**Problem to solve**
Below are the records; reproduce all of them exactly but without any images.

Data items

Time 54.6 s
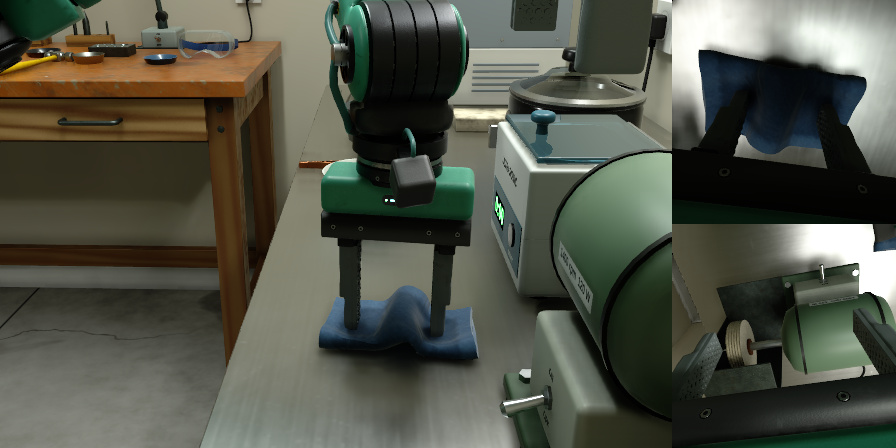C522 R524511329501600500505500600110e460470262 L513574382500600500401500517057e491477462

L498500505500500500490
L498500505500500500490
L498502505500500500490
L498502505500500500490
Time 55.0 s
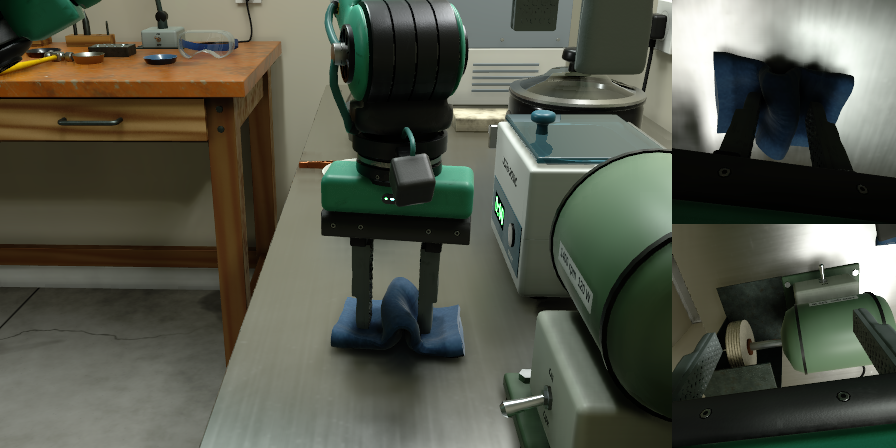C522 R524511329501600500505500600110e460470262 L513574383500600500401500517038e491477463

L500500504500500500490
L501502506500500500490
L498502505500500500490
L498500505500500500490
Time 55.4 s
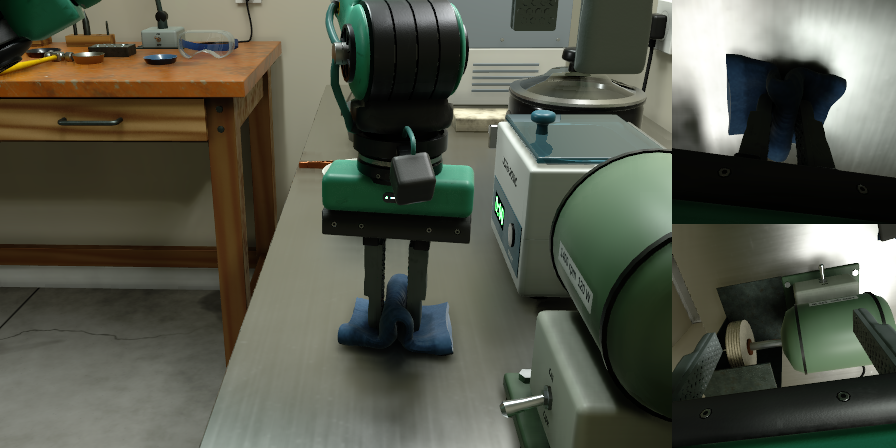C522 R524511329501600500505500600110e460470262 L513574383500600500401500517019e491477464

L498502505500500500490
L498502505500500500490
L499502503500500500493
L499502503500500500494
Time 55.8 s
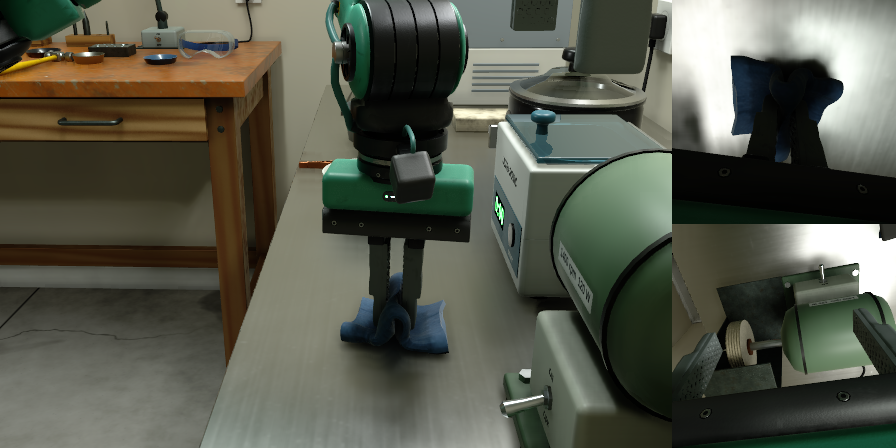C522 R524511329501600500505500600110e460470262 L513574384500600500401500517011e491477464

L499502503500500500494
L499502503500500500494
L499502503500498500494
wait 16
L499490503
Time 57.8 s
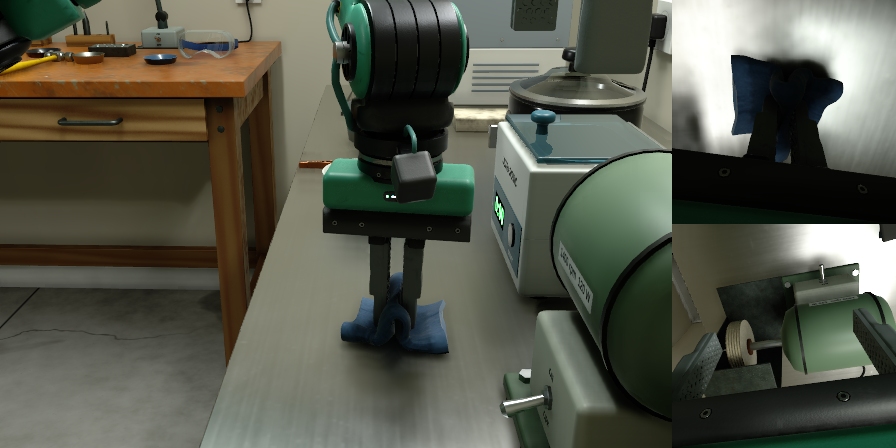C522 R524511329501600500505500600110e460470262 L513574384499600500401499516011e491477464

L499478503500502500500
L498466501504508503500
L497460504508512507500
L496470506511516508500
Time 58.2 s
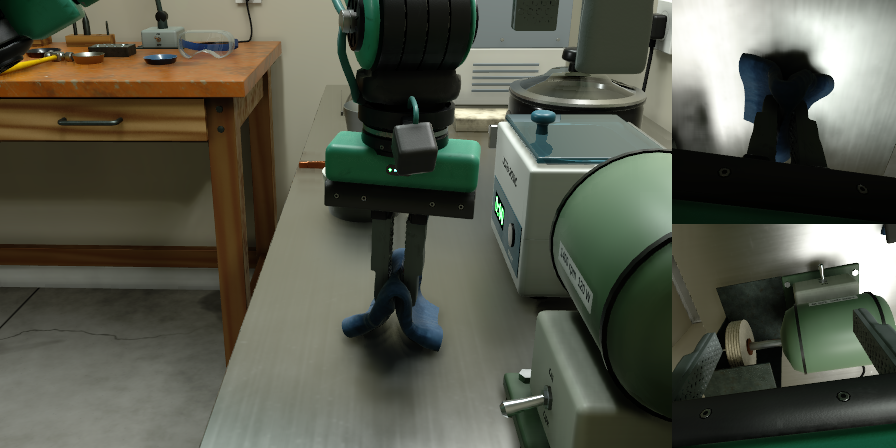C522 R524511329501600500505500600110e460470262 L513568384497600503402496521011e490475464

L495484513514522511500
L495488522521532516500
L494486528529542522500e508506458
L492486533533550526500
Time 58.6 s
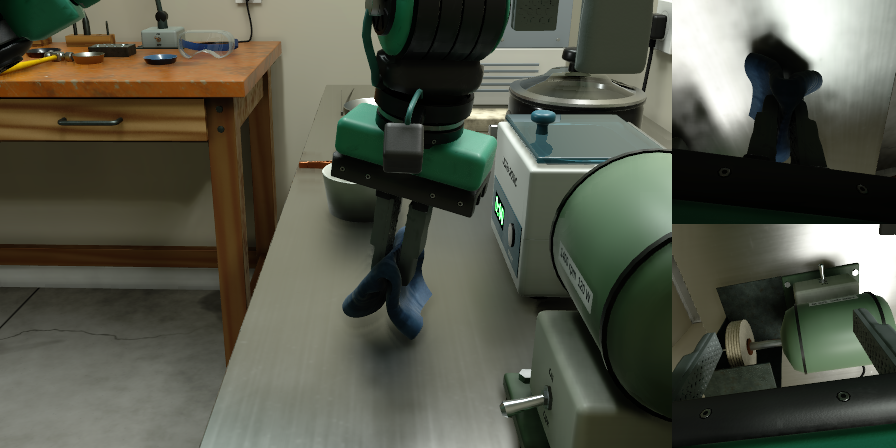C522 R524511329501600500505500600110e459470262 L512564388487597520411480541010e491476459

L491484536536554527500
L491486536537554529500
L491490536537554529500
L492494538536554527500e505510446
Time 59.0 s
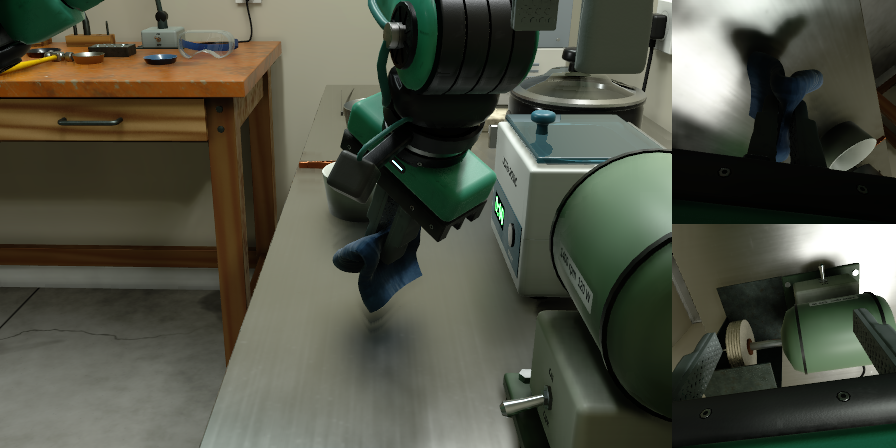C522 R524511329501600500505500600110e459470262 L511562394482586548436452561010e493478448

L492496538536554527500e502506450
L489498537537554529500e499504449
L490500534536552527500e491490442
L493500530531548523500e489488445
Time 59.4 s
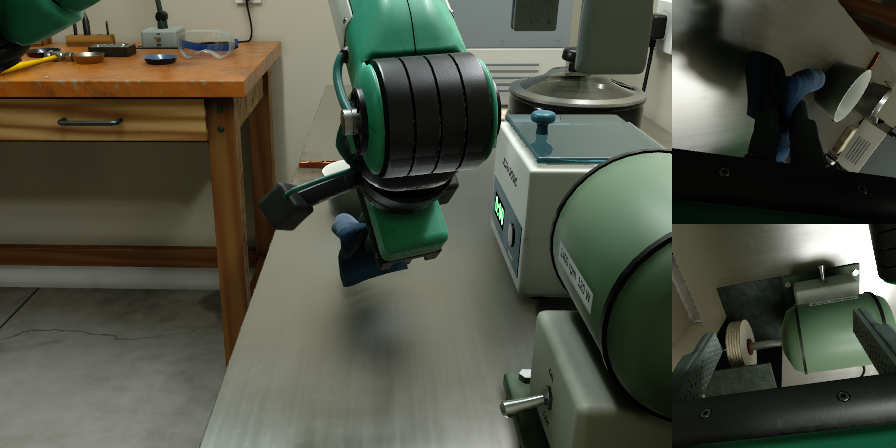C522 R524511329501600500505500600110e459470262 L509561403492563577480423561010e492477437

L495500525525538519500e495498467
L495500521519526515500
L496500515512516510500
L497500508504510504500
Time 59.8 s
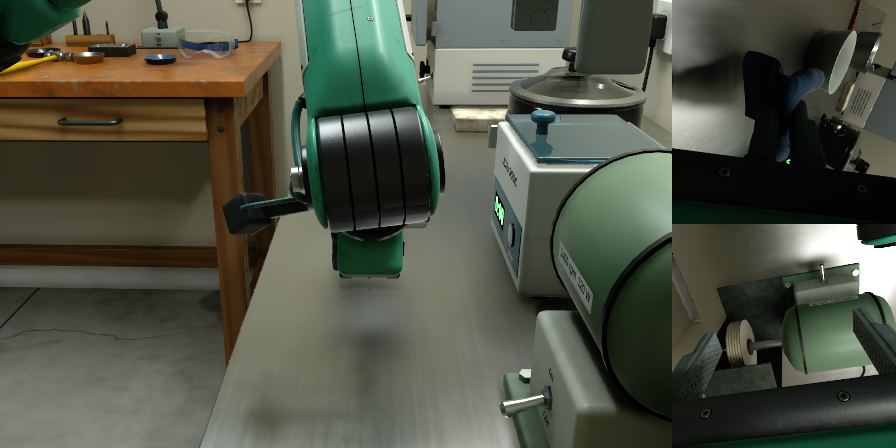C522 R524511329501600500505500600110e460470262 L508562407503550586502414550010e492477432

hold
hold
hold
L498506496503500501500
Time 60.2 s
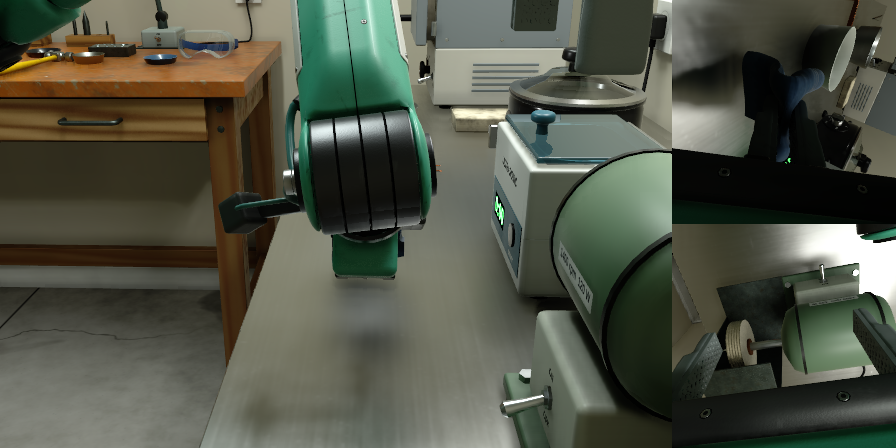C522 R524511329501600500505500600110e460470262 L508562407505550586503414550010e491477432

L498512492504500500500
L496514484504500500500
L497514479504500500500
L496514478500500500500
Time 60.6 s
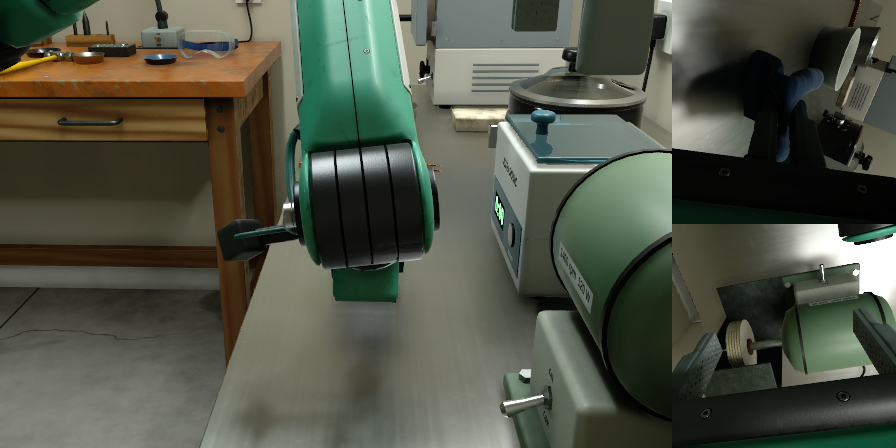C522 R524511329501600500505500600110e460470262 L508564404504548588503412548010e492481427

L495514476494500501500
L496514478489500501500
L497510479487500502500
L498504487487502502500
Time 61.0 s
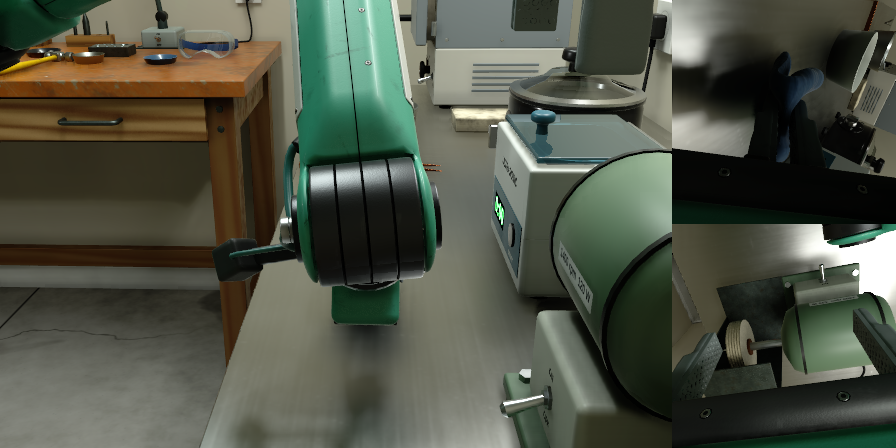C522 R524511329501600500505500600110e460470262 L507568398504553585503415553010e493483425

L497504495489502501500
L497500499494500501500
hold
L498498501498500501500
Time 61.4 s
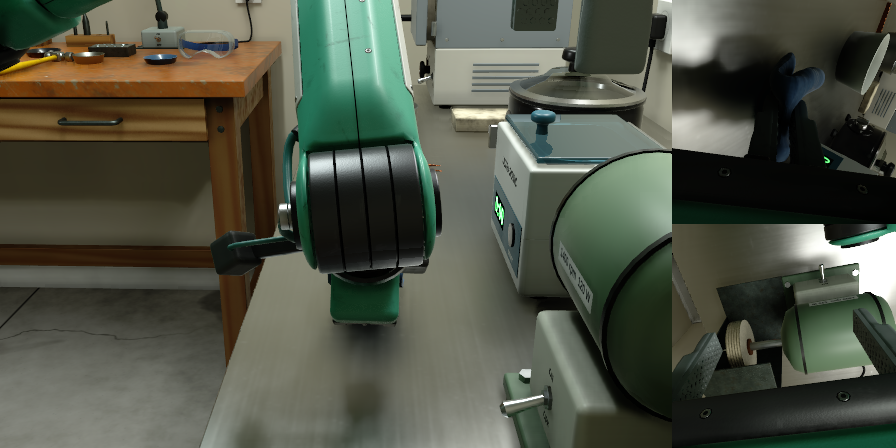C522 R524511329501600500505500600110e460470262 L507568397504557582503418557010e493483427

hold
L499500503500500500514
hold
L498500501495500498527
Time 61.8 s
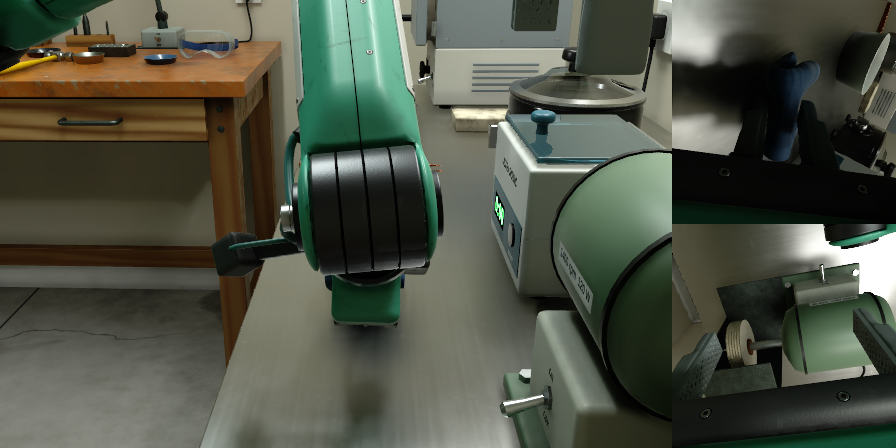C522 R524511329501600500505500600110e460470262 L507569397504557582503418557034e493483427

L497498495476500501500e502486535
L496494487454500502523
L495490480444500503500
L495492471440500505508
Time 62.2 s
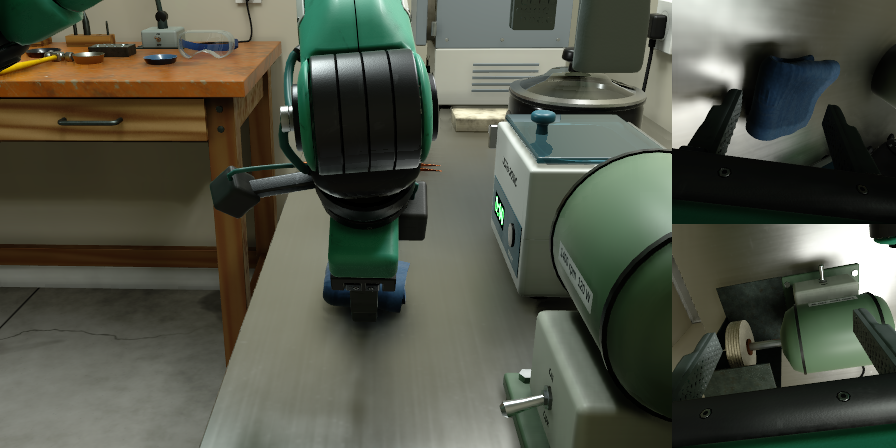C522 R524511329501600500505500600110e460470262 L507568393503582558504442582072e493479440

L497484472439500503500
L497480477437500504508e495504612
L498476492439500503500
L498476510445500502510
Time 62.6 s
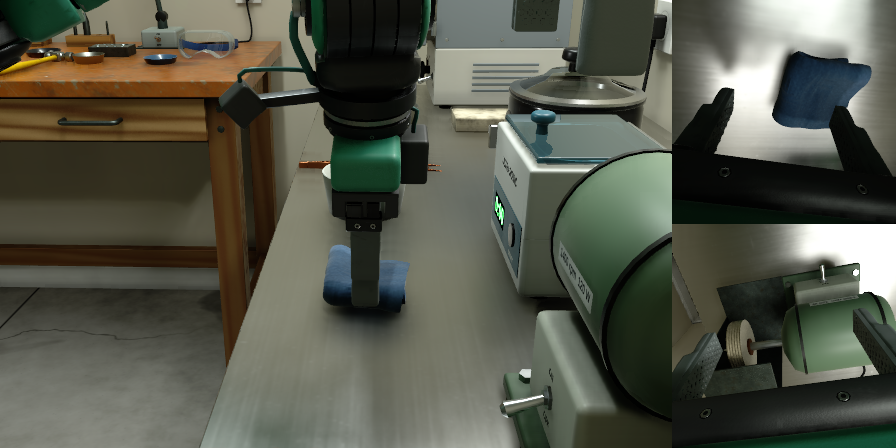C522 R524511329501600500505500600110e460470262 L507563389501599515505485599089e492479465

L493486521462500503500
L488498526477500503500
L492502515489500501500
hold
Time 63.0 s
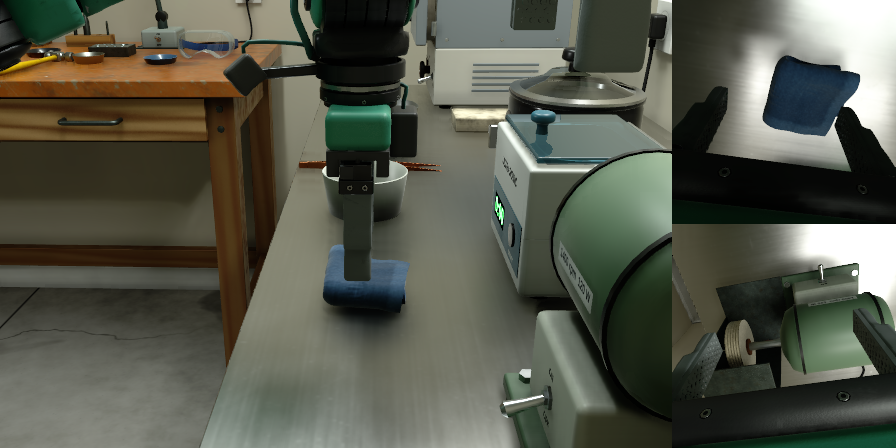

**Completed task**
Time 54.6 s
C522 R524511329501600500505500600110e460470262 L513574382500600500401500517057e491477462

L498500505500500500490
L498500505500500500490
L498502505500500500490
L498502505500500500490
Time 55.0 s
C522 R524511329501600500505500600110e460470262 L513574383500600500401500517038e491477463

L500500504500500500490
L501502506500500500490
L498502505500500500490
L498500505500500500490
Time 55.4 s
C522 R524511329501600500505500600110e460470262 L513574383500600500401500517019e491477464

L498502505500500500490
L498502505500500500490
L499502503500500500493
L499502503500500500494
Time 55.8 s
C522 R524511329501600500505500600110e460470262 L513574384500600500401500517011e491477464

L499502503500500500494
L499502503500500500494
L499502503500498500494
wait 16
L499490503
Time 57.8 s
C522 R524511329501600500505500600110e460470262 L513574384499600500401499516011e491477464

L499478503500502500500
L498466501504508503500
L497460504508512507500
L496470506511516508500
Time 58.2 s
C522 R524511329501600500505500600110e460470262 L513568384497600503402496521011e490475464

L495484513514522511500
L495488522521532516500
L494486528529542522500e508506458
L492486533533550526500
Time 58.6 s
C522 R524511329501600500505500600110e459470262 L512564388487597520411480541010e491476459

L491484536536554527500
L491486536537554529500
L491490536537554529500
L492494538536554527500e505510446
Time 59.0 s
C522 R524511329501600500505500600110e459470262 L511562394482586548436452561010e493478448

L492496538536554527500e502506450
L489498537537554529500e499504449
L490500534536552527500e491490442
L493500530531548523500e489488445
Time 59.4 s
C522 R524511329501600500505500600110e459470262 L509561403492563577480423561010e492477437

L495500525525538519500e495498467
L495500521519526515500
L496500515512516510500
L497500508504510504500
Time 59.8 s
C522 R524511329501600500505500600110e460470262 L508562407503550586502414550010e492477432

hold
hold
hold
L498506496503500501500
Time 60.2 s
C522 R524511329501600500505500600110e460470262 L508562407505550586503414550010e491477432

L498512492504500500500
L496514484504500500500
L497514479504500500500
L496514478500500500500
Time 60.6 s
C522 R524511329501600500505500600110e460470262 L508564404504548588503412548010e492481427

L495514476494500501500
L496514478489500501500
L497510479487500502500
L498504487487502502500
Time 61.0 s
C522 R524511329501600500505500600110e460470262 L507568398504553585503415553010e493483425

L497504495489502501500
L497500499494500501500
hold
L498498501498500501500
Time 61.4 s
C522 R524511329501600500505500600110e460470262 L507568397504557582503418557010e493483427

hold
L499500503500500500514
hold
L498500501495500498527
Time 61.8 s
C522 R524511329501600500505500600110e460470262 L507569397504557582503418557034e493483427

L497498495476500501500e502486535
L496494487454500502523
L495490480444500503500
L495492471440500505508
Time 62.2 s
C522 R524511329501600500505500600110e460470262 L507568393503582558504442582072e493479440

L497484472439500503500
L497480477437500504508e495504612
L498476492439500503500
L498476510445500502510
Time 62.6 s
C522 R524511329501600500505500600110e460470262 L507563389501599515505485599089e492479465

L493486521462500503500
L488498526477500503500
L492502515489500501500
hold
Time 63.0 s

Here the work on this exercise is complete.